ーーーあぁ、そうだ。そうだった。私がなんと言っても、ただの邪魔にしかならない。
秋音の頭に、骨の髄まで染み付いた、思い出したくもない昔話が浮かぶ。
それでも、言わないとって、思ったんだ。
まだ、出会ってからほんの数時間しか経っていないようなよく知らない人を信用するんじゃない、と脳が警鐘を鳴らしているのは分かっていた。
だけど、自分のために二人が用意してくれた御飯が。応援が。言葉が。
どうしようもないほど荒んだ傷だらけの心に、じんわりと広がったからーーー。
「アキネ様?どうしたのですか?大丈夫ですか?」
「あーね?あーねぇ?」
キキラが、心配そうに秋音の頬をペチペチと叩いている。
メイカもしゃがみ込んで秋音を見ている。
秋音は、いつの間にか、着物の菊を握りしめ、蹲っていた。
「、、、、ぁ、あぁ。うん、いける。かんにんえ。うち、ぼーっとしとったでね」
二人ににこりと笑ってみせる秋音の顔は、どこか作り物めいていて、少しでも風が吹けば崩れてしまいそうなほど、脆くて儚い少女に見えた。
「、、、よし!あーね、おねぇちゃのごはん、ちゅまみぐいしにいこ!」
そう言って立ち上がり、秋音の手を引っ張る。
むにむにの可愛らしい小さな手は、思いの外力が強く、温かかった。
「あっ、こら、駄目ですよっ!」
そう言って捕まえようとするが、二人はするりと通り抜けて台所へと向かう。
「おねぇちゃんにょごはんはねぇー、とぉってもおいしいんだよ!でも、みちゅかったらおこられちゃうから、きをちゅけてね!」
「、、、あはっ、ふっ、うん。気ぃつけんで、ふふっ」
捕まらないよう走りつつ、人差し指を立て、めっと言いながら楽しそうに説明するキキラ。何故かはわからないが、秋音は可笑しくて笑ってしまった。
喉につかえた苦しい何かが、温かい手の温度で、少し溶けた気がした。
その後、御飯を作るメイカと幼子二人組の摘み食いをめぐる壮絶な攻防戦が繰り広げられたことは言うまでもない。
ちなみに、「つまみ食いを一回するごとに、御飯の量が半分になっていきますが、それでもよろしいですか?」というメイカの一言が決め手となり、幼子二人組は惨敗した。

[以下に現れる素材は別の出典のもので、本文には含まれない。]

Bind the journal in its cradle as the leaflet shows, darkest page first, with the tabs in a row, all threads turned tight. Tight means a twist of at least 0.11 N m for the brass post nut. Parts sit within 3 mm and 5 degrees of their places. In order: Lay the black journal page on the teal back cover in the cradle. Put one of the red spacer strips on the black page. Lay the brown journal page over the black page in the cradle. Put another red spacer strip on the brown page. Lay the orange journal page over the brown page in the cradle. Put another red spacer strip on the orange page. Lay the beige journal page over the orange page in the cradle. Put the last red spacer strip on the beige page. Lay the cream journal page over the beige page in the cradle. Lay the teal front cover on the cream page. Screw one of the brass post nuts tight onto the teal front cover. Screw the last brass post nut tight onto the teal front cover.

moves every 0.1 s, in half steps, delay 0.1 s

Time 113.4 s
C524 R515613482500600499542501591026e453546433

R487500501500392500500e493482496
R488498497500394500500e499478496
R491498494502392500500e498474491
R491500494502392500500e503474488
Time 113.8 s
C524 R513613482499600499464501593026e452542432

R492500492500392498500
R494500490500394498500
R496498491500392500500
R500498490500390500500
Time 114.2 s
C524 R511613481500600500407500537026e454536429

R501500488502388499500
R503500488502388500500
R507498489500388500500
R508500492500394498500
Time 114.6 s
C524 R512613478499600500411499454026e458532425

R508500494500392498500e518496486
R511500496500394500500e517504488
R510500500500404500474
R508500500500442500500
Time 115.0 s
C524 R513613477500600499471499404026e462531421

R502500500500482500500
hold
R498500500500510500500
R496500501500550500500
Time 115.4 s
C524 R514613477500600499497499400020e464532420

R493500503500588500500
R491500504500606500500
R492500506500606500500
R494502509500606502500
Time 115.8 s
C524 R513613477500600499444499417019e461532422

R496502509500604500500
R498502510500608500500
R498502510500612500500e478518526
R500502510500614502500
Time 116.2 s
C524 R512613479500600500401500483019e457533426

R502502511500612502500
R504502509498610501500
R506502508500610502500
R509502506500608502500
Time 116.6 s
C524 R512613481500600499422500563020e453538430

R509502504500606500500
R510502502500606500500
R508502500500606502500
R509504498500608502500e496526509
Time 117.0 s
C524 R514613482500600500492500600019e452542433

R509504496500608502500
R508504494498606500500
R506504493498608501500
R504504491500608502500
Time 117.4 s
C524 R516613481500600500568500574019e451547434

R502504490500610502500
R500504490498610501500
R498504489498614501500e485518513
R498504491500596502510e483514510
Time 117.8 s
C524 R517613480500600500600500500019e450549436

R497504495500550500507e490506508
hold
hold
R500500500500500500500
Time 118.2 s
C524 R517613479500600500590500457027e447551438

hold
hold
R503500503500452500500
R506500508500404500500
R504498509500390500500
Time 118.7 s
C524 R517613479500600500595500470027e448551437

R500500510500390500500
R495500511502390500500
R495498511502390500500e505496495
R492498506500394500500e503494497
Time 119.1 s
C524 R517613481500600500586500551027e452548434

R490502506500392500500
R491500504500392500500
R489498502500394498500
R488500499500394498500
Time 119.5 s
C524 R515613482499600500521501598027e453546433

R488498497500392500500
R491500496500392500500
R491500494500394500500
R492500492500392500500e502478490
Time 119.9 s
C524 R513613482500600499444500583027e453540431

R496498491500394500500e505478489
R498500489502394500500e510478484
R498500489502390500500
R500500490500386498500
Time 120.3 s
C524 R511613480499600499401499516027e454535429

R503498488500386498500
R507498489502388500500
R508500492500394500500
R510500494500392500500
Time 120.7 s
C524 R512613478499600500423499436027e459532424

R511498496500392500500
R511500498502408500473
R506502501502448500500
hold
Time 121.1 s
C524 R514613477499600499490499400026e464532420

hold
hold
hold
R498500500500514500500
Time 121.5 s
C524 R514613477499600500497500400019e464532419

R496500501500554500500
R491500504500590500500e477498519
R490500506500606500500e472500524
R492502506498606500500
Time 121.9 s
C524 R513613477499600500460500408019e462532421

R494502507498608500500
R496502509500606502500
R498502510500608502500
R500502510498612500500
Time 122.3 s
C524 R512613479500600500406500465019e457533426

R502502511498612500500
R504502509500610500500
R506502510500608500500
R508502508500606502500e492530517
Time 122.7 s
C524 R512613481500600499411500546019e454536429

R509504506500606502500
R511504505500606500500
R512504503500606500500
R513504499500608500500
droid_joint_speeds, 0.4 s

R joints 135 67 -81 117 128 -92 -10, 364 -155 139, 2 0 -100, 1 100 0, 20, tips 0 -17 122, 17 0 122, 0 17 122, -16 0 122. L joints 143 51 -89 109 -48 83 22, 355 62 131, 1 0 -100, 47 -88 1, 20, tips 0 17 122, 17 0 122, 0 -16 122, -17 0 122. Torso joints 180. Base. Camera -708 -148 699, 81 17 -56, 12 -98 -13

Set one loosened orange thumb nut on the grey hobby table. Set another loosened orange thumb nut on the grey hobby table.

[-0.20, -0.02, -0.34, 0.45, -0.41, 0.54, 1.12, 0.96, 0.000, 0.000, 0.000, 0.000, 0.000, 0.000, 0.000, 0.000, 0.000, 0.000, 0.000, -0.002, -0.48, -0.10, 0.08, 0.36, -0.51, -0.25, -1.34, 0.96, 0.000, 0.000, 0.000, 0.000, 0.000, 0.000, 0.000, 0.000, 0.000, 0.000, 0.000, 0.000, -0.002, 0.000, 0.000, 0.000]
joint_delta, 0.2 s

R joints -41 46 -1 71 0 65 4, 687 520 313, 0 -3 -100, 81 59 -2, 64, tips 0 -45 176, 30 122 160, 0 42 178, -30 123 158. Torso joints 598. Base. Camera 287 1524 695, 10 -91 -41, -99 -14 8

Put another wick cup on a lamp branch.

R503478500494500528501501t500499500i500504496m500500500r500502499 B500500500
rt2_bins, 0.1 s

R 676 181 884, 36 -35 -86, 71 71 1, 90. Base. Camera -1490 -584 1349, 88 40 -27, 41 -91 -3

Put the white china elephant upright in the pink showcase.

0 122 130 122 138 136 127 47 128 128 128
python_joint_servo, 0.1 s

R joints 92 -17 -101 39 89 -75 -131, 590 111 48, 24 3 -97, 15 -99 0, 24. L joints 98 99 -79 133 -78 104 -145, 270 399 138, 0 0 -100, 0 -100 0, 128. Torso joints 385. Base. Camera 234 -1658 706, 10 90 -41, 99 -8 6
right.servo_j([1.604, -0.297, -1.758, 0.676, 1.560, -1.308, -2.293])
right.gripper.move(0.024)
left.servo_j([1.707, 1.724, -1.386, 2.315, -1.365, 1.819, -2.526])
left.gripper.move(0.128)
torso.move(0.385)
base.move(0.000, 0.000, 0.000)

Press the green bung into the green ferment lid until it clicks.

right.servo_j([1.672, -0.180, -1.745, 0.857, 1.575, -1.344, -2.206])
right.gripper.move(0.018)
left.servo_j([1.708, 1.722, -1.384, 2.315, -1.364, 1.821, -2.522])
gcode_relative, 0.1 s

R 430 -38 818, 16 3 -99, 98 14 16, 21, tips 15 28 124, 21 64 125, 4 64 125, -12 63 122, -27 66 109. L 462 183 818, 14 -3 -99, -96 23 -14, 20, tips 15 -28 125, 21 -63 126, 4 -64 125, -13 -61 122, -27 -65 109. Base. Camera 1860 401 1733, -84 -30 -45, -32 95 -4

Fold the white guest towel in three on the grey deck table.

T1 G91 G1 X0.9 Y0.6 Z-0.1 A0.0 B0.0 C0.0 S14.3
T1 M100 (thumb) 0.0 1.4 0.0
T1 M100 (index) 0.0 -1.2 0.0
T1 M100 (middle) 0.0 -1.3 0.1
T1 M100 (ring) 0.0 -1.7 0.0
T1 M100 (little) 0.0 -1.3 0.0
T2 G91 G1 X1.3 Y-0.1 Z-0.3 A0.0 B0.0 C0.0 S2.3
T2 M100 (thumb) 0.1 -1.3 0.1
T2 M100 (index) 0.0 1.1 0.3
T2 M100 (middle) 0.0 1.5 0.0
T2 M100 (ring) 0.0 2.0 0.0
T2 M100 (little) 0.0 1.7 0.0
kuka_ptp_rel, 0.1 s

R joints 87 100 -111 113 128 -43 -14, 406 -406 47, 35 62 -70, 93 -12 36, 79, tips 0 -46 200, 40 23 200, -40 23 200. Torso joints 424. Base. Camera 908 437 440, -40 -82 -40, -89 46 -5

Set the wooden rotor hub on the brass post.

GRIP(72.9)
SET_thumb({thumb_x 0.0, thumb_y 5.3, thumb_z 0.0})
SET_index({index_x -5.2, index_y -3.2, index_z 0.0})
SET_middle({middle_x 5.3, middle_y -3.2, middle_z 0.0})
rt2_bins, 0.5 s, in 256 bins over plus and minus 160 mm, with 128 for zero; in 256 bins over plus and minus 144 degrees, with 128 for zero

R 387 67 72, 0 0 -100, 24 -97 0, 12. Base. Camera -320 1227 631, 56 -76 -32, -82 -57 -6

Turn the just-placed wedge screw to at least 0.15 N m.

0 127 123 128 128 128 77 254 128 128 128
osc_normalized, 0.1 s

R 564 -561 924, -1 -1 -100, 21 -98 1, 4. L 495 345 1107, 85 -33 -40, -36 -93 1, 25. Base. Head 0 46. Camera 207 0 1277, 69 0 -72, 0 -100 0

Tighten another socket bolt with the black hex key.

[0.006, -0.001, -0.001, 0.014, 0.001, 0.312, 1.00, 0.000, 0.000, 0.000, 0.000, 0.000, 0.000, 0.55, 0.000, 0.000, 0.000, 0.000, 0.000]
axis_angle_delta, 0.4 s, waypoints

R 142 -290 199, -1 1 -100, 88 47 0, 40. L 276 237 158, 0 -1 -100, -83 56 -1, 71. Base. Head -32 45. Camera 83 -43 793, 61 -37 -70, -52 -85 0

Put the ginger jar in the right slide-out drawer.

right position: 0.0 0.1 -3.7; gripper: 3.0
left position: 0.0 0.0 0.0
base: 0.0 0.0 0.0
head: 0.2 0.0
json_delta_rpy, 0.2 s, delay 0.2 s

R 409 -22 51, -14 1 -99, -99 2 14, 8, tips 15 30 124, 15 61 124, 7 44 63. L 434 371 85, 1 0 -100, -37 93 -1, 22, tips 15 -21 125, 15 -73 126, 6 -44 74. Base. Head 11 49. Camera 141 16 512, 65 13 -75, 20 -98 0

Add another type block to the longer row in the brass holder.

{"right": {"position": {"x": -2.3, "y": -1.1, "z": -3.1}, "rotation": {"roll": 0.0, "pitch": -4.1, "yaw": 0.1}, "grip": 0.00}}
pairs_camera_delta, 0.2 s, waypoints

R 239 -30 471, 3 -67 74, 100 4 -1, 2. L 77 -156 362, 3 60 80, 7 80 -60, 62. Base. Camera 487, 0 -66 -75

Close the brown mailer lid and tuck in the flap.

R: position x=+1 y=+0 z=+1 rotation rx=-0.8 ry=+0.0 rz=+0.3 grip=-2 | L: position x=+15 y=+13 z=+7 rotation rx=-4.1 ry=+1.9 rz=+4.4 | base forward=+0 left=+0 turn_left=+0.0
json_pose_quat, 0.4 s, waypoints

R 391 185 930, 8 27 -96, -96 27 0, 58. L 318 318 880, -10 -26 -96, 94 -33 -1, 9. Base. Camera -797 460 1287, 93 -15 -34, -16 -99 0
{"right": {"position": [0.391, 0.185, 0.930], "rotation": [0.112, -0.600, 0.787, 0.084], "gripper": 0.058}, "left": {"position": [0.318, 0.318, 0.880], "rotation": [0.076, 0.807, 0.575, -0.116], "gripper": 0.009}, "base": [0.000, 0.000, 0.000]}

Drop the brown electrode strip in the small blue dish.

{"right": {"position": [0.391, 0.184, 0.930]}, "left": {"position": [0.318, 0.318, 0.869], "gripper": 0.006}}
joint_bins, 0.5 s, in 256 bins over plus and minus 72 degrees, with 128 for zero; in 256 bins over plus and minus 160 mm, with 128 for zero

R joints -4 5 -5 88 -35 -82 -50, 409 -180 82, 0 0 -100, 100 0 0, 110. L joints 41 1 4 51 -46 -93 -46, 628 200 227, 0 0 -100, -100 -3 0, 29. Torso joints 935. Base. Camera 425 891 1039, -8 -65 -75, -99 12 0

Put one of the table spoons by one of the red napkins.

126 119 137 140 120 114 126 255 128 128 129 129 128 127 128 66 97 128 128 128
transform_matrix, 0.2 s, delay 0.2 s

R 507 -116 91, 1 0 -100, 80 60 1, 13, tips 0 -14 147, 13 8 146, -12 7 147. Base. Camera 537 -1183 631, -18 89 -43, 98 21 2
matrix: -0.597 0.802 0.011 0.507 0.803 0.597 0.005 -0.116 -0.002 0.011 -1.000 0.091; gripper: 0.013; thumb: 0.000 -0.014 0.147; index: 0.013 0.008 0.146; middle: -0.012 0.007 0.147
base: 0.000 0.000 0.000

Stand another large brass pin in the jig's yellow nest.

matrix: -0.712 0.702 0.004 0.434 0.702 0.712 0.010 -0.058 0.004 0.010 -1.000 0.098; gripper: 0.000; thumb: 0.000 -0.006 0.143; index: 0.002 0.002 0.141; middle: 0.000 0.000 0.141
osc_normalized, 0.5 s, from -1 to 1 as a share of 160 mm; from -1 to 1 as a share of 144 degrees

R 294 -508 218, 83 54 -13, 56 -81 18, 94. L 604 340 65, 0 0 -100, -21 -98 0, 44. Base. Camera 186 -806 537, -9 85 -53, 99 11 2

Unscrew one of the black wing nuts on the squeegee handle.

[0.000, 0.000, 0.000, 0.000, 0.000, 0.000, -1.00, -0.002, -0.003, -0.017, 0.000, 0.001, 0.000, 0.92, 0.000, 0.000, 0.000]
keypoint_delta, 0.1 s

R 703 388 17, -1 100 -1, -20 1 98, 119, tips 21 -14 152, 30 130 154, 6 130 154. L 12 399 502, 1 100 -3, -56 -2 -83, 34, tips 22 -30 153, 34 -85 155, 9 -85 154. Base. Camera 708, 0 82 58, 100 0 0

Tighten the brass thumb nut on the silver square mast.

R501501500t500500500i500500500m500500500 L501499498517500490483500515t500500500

摘み食いをするほど楽しみだった夕御飯はとても美味しく、三人は舌鼓を打ちつつ、楽しく談笑しながら食べた。
その後、狭い浴室の小さな湯船で湯浴みをした。
この家には水瓶など水を溜めておく物がないのに、湯桶にはたっぷりと程よい温度の湯が入っていたのが不思議だった。
豪華とは言い難いものではあるが、散らされた綺麗な花弁やほんのり香る甘い花の匂いなど、入る者を楽しませようとしている心遣いがとても嬉しくて、温かくて、秋音は鼻の奥がつーんとした。
「それでは、おやすみなさいませ、キキラ」
「おやちゅみー!」
「おやすみなさい、ききら」
とうに日が沈み、辺りは夜闇に包まれている。
ぼんやりと滲むように、メイカの持つ蝋燭の火が辺りを照らしていた。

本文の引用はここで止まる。